Thus, an NDB Cluster with 4 data nodes has 4 node groups if NoOfReplicas is set to 1 in the config.ini file, 2 node groups if NoOfReplicas is set to 2, and 1 node group if NoOfReplicas is set to 4. Replicas are discussed later in this section; for more information about NoOfReplicas, see Section 5.3.6, “Defining NDB Cluster Data Nodes”.

Note

All node groups in an NDB Cluster must have the same number of data nodes.

You can add new node groups (and thus new data nodes) online, to a running NDB Cluster; see Section 7.13, “Adding NDB Cluster Data Nodes Online”, for more information.

Partition.  This is a portion of the data stored by the cluster. There are as many cluster partitions as nodes participating in the cluster. Each node is responsible for keeping at least one copy of any partitions assigned to it (that is, at least one replica) available to the cluster.

A replica belongs entirely to a single node; a node can (and usually does) store several replicas.

NDB and user-defined partitioning.  NDB Cluster normally partitions NDBCLUSTER tables automatically. However, it is also possible to employ user-defined partitioning with NDBCLUSTER tables. This is subject to the following limitations:

  1. Only the KEY and LINEAR KEY partitioning schemes are supported in production with NDB tables.

  2. The maximum number of partitions that may be defined explicitly for any NDB table is 8 * MaxNoOfExecutionThreads * [number of node groups], the number of node groups in an NDB Cluster being determined as discussed previously in this section. When using ndbd for data node processes, setting MaxNoOfExecutionThreads has no effect; in such a case, it can be treated as though it were equal to 1 for purposes of performing this calculation.

    See Section 6.3, “ndbmtd — The NDB Cluster Data Node Daemon (Multi-Threaded)”, for more information.

For more information relating to NDB Cluster and user-defined partitioning, see Section 3.6, “Known Limitations of NDB Cluster”, and Partitioning Limitations Relating to Storage Engines.

Replica.  This is a copy of a cluster partition. Each node in a node group stores a replica. Also sometimes known as a partition replica.
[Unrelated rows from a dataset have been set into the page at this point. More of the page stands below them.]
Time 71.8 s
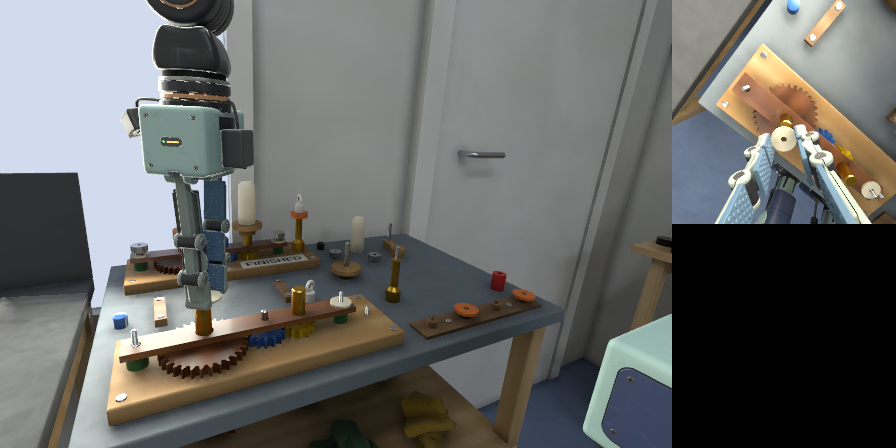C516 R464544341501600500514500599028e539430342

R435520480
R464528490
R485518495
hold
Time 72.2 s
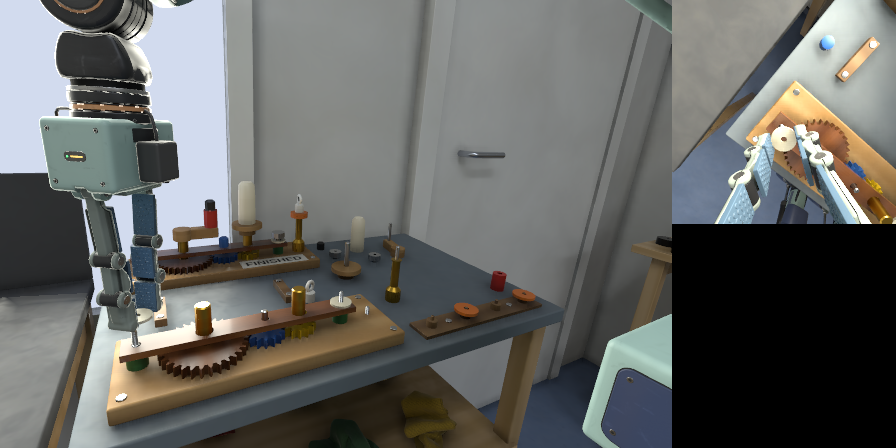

The number of replicas is equal to the number of nodes per node group.

The following diagram illustrates an NDB Cluster with four data nodes, arranged in two node groups of two nodes each; nodes 1 and 2 belong to node group 0, and nodes 3 and 4 belong to node group 1.

Note

Only data (ndbd) nodes are shown here; although a working cluster requires an ndb_mgm process for cluster management and at least one SQL node to access the data stored by the cluster, these have been omitted in the figure for clarity.

Figure 3.2 NDB Cluster with Two Node Groups

An NDB Cluster, with 2 node groups having 2 nodes each

The data stored by the cluster is divided into four partitions, numbered 0, 1, 2, and 3. Each partition is stored—in multiple copies—on the same node group. Partitions are stored on alternate node groups as follows:

  • Partition 0 is stored on node group 0; a primary replica (primary copy) is stored on node 1, and a backup replica (backup copy of the partition) is stored on node 2.

  • Partition 1 is stored on the other node group (node group 1); this partition's primary replica is on node 3, and its backup replica is on node 4.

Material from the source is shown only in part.